To make things simple for me and for you, I also borrowed the variable tuning capacitor from cheap transistor AM radio design -- one of those little plastic-cased tuning caps with the 3 leads coming out the side. Unlike the metal-plate 365pF variables of the days of yore, these plastic "polycaps" have a total capacitance of around 140 - 170 pF for the RF section, 60pF or so for the L.O. section [intended for a superhet receiver]. I soldered the two cap sections in parallel (the outer leads) while grounding their bottoms through the center lead. Then I also have a 100pF cap in parallel with the whole thing, and series connected 220pF's as the feedback caps in the base-emitter circuit of the 2N3904 transistor, Q1. These values were obtained by experiment and could be improved upon. In fact, the whole VFO was hastily designed and could be improved upon. It's a bit drifty in frequency, but it works! Without taking any "dBm" measurements, it provided a very adequate injection level from the first moment I turned the radio on, as evidenced by the crisp, loud signals I'm able to hear, and by the relative lack of "spurs", "tweets", and unwanted intermodulation products.

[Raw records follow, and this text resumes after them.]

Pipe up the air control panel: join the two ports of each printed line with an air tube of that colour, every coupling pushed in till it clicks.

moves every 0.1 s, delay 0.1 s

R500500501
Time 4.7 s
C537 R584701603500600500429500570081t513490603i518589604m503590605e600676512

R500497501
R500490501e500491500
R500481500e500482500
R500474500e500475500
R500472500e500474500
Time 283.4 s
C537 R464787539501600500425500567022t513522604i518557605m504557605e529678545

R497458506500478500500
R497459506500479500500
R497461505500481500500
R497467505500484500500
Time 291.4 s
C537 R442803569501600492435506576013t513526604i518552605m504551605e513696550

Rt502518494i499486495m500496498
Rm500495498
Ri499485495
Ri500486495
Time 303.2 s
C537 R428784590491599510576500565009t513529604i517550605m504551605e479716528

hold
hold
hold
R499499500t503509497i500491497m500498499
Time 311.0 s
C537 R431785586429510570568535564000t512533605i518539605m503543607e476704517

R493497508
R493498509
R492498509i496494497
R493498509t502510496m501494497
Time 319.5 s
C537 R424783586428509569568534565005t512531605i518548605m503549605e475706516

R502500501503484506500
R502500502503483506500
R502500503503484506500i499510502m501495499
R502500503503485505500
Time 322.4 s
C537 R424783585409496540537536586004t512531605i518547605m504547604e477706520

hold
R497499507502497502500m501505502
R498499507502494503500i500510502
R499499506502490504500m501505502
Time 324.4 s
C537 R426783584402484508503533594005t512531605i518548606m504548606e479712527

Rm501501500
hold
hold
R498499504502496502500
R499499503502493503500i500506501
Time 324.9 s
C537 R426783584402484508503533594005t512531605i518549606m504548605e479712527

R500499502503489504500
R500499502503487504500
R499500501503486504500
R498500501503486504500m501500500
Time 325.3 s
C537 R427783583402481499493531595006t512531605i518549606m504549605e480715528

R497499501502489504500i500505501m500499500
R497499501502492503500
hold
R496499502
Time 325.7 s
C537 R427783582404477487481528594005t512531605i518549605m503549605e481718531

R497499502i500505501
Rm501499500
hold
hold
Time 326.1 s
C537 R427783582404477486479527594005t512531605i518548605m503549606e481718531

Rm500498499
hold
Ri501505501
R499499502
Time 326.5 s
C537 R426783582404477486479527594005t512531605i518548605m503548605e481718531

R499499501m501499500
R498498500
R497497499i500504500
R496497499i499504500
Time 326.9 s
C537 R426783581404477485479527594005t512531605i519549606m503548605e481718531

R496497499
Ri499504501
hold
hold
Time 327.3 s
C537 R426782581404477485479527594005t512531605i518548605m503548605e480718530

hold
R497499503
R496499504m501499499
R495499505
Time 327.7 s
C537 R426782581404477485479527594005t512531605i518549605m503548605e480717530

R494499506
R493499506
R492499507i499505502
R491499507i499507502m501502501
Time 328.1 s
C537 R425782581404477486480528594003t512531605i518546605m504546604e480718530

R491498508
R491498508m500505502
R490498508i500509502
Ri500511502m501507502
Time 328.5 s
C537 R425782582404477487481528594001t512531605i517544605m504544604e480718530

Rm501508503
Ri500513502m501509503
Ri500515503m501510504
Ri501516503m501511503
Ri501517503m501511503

So there! If you don't like it, make it better! I'm admitting that I scrimped where I probably should have been a lot more careful.

2/23/2010 Revision: Added a Fine Tune "Clarify" Control

The right-most knob on the front panel of the encased DC-80, which you'll find farther down the page, is the Fine Tune pot. It operates like the Bandspread tuner in old shortwave radios, and like the "Clarifier" knob on some old CBs. In a nutshell, the 140 pF plastic tuning cap tunes the whole 500 KHz -- 3.5 to 4.0 Mhz -- of the 80 meter band. With no gear reduction, one half-twist of the knob covers the whole band in one fell swoop, and the tuning rate is too fast for comfortable operation. I've added a parallel "fine tune" which is a 10k potentiometer controlling a reverse-biased rectifier diode, used as a varactor tuning diode. The 0-9v at its wiper is isolated from the VFO through a 1 Megohm resistor, and lightly coupled to the top of the plastic Main Tuning cap via a 10pF ceramic cap.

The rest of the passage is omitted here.